Core text components
Contents
Core text components#
This page contains all core text concepts of medkit.
Note
For more details about public APIs, refer to
medkit.core.text.
Document, Annotations & Attributes#
The TextDocument class implements the
Document protocol. It allows to store subclasses of
TextAnnotation, which implements the
Annotation protocol.
Fig. 2 Text document and text annotation#
Document#
TextDocument relies on TextAnnotationContainer,
a subclass of AnnotationContainer, to manage the annotations,
Given a text document named doc
User can browse segments, entities, and relations
for entity in doc.anns.entities: ... for segment in doc.anns.segments: ... for relation in doc.anns.relations: ...

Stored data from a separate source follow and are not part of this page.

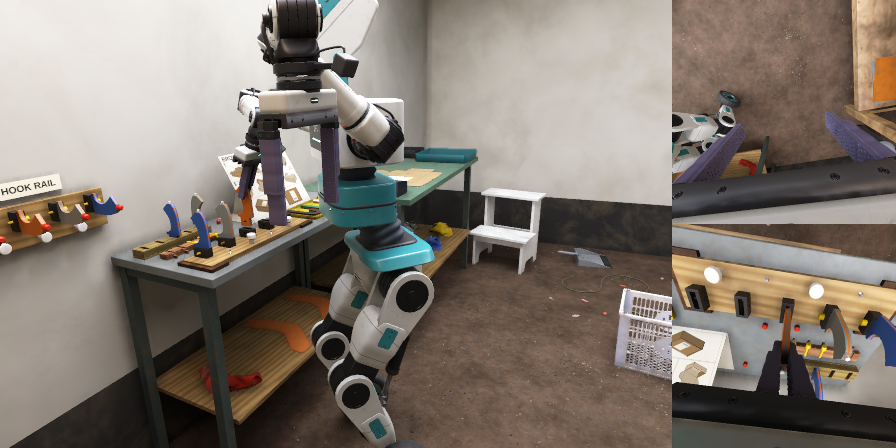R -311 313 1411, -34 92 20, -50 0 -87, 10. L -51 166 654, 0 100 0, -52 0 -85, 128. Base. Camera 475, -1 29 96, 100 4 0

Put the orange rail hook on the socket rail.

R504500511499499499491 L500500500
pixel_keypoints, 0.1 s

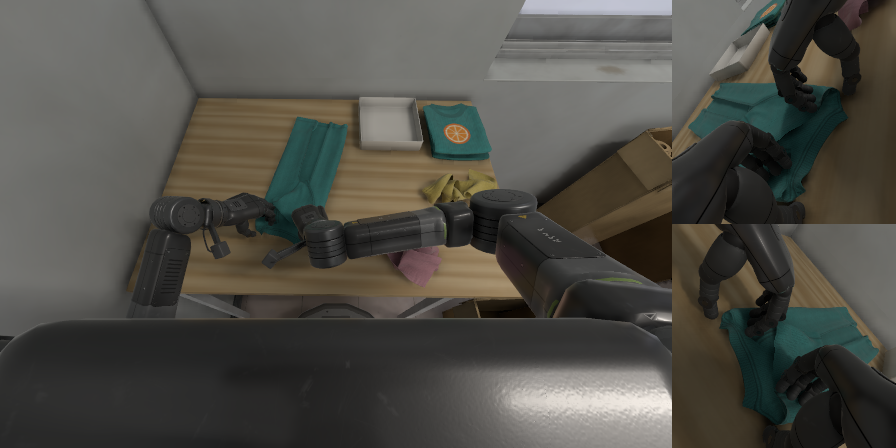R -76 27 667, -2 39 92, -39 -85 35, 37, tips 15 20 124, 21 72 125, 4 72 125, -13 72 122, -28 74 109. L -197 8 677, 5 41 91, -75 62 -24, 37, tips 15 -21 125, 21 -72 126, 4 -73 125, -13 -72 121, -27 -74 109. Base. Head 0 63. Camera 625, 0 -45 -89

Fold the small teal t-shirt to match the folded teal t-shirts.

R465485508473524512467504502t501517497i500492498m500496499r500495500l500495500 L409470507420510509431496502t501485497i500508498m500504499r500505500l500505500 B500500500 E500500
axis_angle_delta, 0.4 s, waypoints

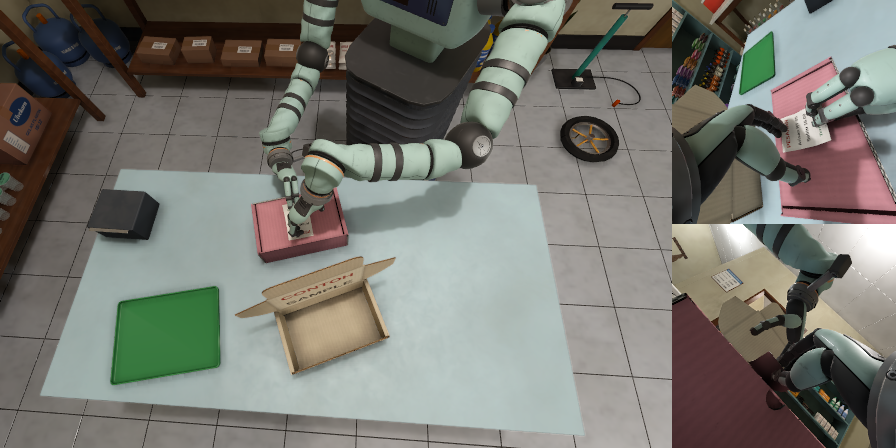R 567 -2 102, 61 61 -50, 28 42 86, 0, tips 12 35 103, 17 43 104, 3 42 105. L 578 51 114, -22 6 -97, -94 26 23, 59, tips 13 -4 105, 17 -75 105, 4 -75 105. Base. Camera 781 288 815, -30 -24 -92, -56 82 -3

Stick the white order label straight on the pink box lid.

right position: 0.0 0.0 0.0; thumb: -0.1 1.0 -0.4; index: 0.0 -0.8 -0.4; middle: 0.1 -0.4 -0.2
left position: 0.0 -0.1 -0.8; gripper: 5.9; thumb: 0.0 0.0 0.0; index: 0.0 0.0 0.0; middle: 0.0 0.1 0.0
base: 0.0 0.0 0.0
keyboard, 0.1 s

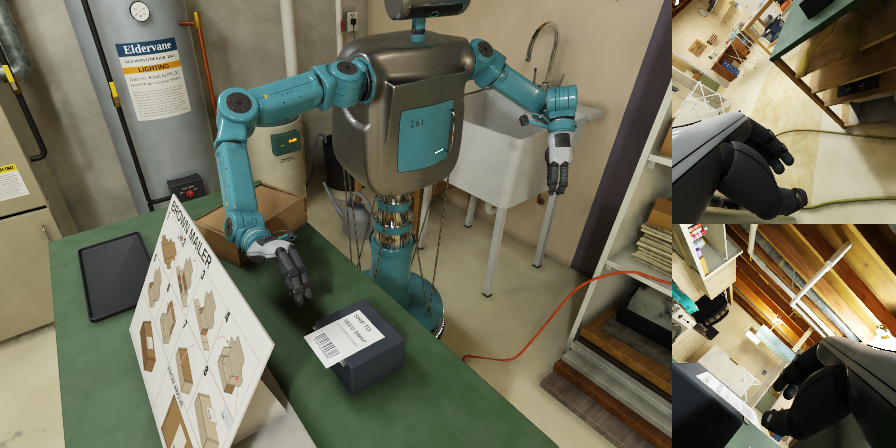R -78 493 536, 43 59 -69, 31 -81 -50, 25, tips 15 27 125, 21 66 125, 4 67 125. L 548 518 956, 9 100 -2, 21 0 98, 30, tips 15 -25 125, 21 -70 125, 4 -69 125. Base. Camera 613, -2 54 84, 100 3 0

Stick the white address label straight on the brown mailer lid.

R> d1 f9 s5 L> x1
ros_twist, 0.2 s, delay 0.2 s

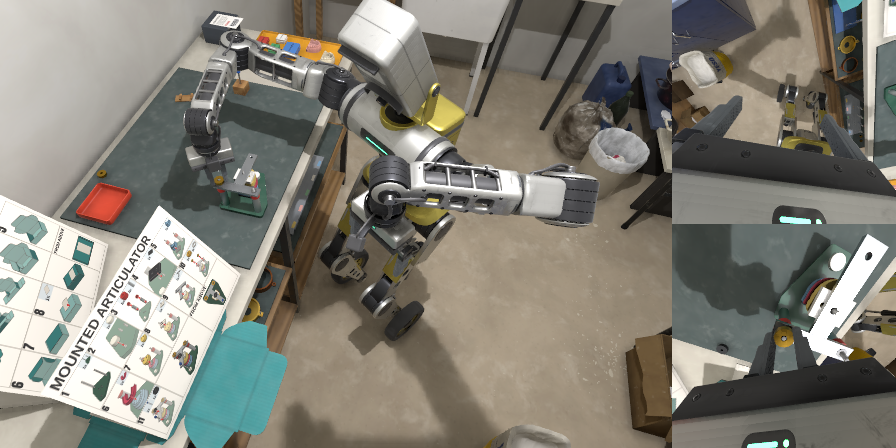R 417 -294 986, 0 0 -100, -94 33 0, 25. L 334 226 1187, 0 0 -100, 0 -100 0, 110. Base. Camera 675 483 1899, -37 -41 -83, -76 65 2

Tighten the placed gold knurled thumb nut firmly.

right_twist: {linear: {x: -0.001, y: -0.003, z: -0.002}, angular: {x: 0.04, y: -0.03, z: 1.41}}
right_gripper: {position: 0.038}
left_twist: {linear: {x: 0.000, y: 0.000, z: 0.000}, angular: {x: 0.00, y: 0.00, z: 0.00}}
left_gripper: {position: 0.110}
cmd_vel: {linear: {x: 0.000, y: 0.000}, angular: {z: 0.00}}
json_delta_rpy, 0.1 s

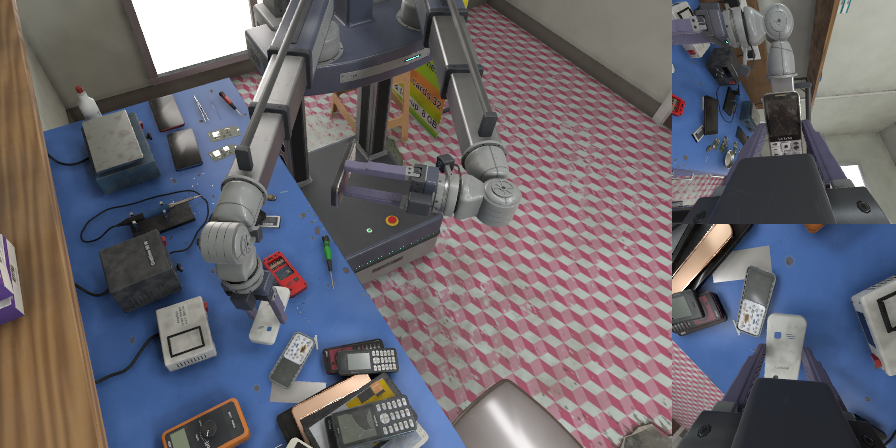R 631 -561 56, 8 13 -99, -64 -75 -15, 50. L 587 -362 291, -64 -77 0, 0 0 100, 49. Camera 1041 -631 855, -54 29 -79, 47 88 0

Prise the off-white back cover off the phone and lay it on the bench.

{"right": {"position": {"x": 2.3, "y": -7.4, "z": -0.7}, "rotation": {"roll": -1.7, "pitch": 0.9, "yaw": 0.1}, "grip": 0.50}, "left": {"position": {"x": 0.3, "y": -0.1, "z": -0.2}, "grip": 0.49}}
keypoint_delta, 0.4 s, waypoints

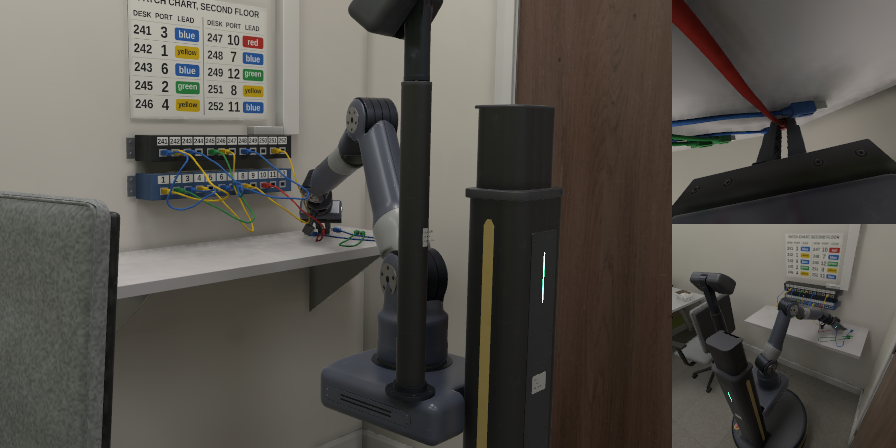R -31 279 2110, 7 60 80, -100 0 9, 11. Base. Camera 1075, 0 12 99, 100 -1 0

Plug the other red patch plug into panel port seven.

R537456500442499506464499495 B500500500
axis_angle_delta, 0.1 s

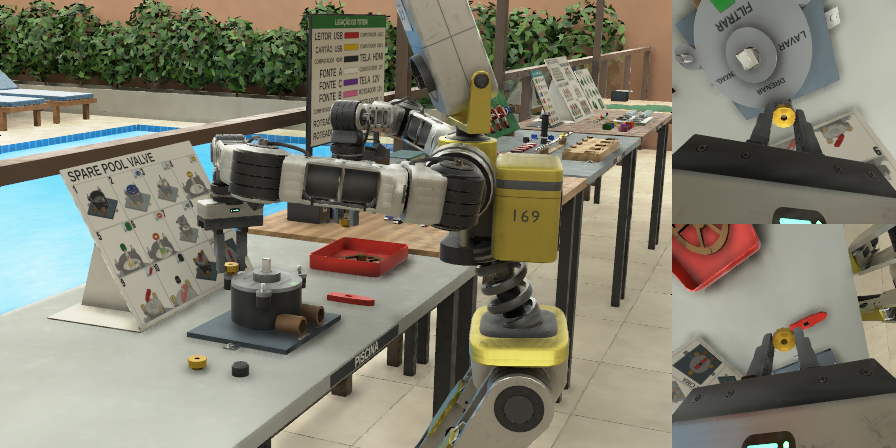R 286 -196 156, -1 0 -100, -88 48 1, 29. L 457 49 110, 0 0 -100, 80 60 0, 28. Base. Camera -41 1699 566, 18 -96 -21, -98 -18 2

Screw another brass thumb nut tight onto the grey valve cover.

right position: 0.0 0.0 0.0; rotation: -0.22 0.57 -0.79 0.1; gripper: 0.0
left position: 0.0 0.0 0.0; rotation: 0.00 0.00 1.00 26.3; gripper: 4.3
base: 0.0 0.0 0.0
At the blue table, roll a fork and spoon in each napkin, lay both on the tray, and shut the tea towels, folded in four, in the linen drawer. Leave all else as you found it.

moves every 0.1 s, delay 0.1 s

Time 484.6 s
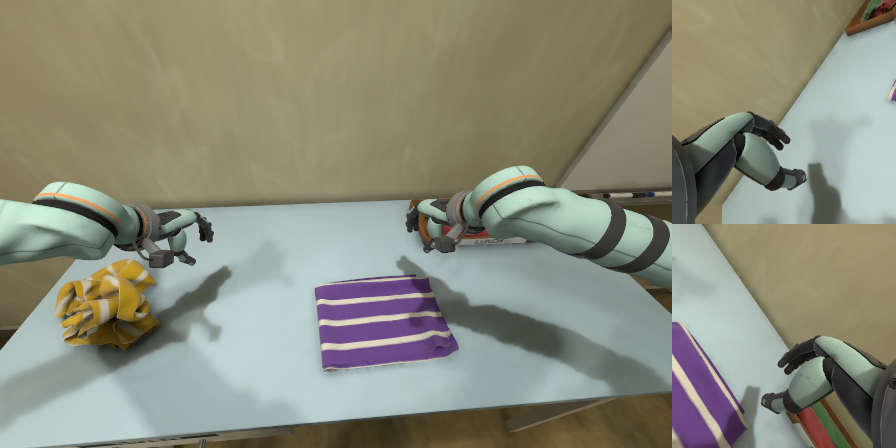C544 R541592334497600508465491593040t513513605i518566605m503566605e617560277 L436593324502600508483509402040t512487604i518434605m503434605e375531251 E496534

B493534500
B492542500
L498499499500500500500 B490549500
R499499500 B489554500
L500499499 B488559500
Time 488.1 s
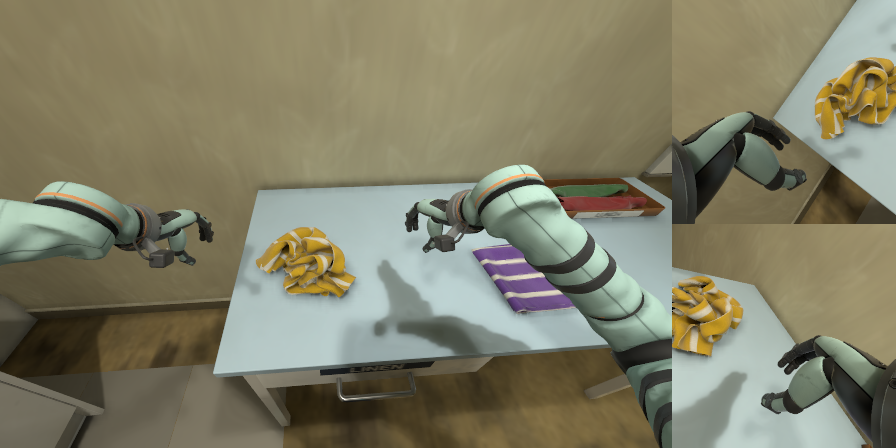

User can filter segments, entities and relations
sentences_segments = doc.get_segments(label="sentences") disorder_entities = doc.get_entities(label="disorder) entity = <my entity> relations = doc.get_relations(label="before", source_id=entity.uid)
Note
For common interfaces provided by core components, you can refer to Document.
Annotations#
For text modality, TextDocument can only contain
TextAnnotations.
Note
For more details about public APIs, refer to medkit.core.text.annotation).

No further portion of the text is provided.